Differences in Treatment of Income
There are several differences in the treatment of income on the FAFSA and the CSS Profile.
- Auto-Zero EFC. Auto-Zero EFC uses similar criteria to the Simplified Needs Test, but with an income threshold of $26,000 (2020-2021) or $27,000 (2021-2022), to set the expected family contribution (EFC) automatically to zero. The CSS Profile does not have Auto-Zero EFC.
- Minimum Student Contribution. The minimum student contribution, also known as the summer work expectation, assumes that all students can contribute about $3,000 to $6,000 based on earnings from part-time employment during the academic year and full-time employment in the summer. This effectively sets a non-zero minimum EFC and is especially problematic for low-income students. The CSS Profile has a minimum student contribution, while the FAFSA does not.
- Paper Losses. The CSS Profile ignores so-called “paper losses” such as depreciation, net operating loss (NOL) carry-forward, business/farm losses and capital losses. These losses can artificially reduce income reported on federal income tax returns. Financial aid formulas are focused more on cash flow than net income.
- Cost of Living. Although the FAFSA has allowances for state and local taxes, the CSS Profile goes further, considering regional differences in the cost of living.
- Allowances against Income. The FAFSA and the CSS Profile both have allowances against income such as a basic living expense allowance (income protection allowance), income taxes and an employment expense allowance. The CSS Profile also has an allowance for K-12 tuition (capped at about $10,000), medical/dental expense allowance (approximately 4% of income) and an annual college savings allowance (capped at about $3,000 per child).

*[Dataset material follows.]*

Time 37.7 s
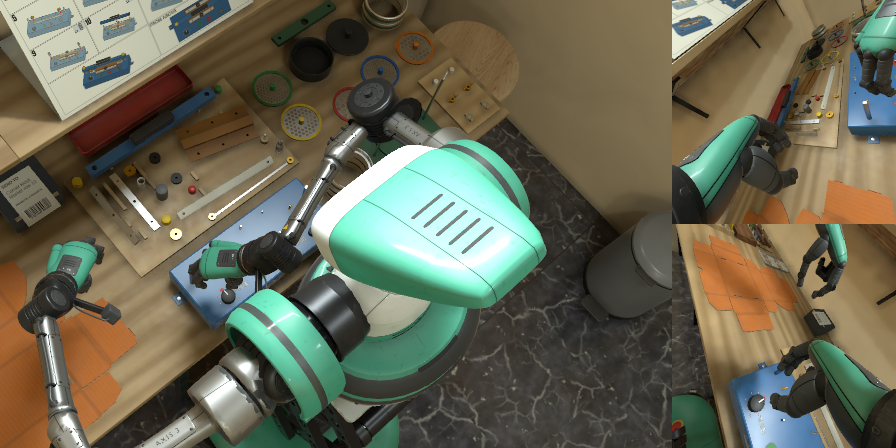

- Special Circumstances. The CSS Profile includes a free-form question about special circumstances that affect the family’s ability to pay for college, while the FAFSA does not.
There are several significant differences between the FAFSA and the CSS Profile concerning demographic variables.
- Divorced and Separated Parents. When a student’s parents are divorced or separated, the FAFSA ignores the income and assets of the non-custodial parent, requiring information about just the custodial parent. If the custodial parent has remarried, the income and assets of the stepparent are counted, regardless of any prenuptial agreements. However, if the student’s biological/adoptive parents live together, they are treated as though they were married even if they are unmarried or never were married. (Note that stepchildren may be counted in household size and number of children in college, even if they don’t live in the household, if the custodial parent and stepparent provide more than half of their support.) The CSS Profile considers income and assets of both sets of parents, including custodial and non-custodial parents, as well as stepparents, regardless of the living arrangements.
- Number of Children in College. The FAFSA divides the parent contribution portion of the EFC by the number of children in college, effectively reducing the parent contribution by 50% (2 children), 67% (3 children) and 75% (4 children). The CSS Profile uses a smaller reduction in the parent contribution, reducing the parent contribution by 40% (2 children), 55% (3 children) and 65% (4 or more children).